Proteins consist of amino acids, which are linked to form long amino acid chains as specified by our genetic material. In our cells, these chains are not simply rolled up like strings of pearls, but fold into complex, three-dimensional structures. How a protein is folded decisively influences its function: It determines, for example, which other molecules a protein can interact with in the cell. Knowledge of the three-dimensional structure of proteins is therefore of great interest to the life sciences and plays a role in drug development, among other things.

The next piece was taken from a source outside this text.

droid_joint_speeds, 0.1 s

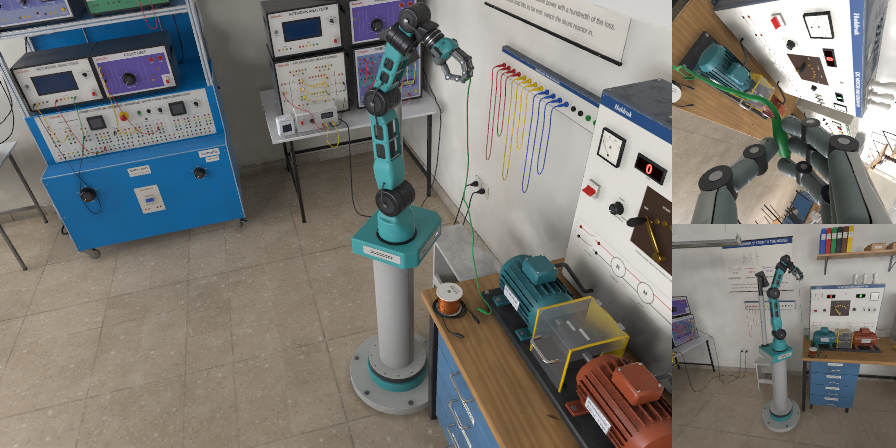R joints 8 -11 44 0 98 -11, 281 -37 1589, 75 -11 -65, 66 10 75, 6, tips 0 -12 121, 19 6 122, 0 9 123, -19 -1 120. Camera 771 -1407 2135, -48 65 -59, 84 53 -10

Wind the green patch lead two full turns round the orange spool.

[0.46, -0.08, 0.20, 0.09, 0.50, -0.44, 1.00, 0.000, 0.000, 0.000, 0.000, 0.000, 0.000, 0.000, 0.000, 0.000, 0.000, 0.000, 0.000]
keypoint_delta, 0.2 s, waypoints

“Unfortunately, elucidating the structure of a protein is anything but trivial, and focusing on a single state does not always provide meaningful information, especially if the protein is highly flexible in terms of its structure,” says Tobias Schneider, a member of Michael Kovermann’s lab team in the Department of Chemistry at the University of Konstanz. The reason: complex proteins often fold into several compact subunits, called domains, which in turn may be connected by flexible linkers. The more flexibly connected subunits are present, the more different three-dimensional structures a protein can theoretically adopt. “This means that a protein in solution, for example inside our cells, has several equal states and constantly switches between them,” Schneider explains.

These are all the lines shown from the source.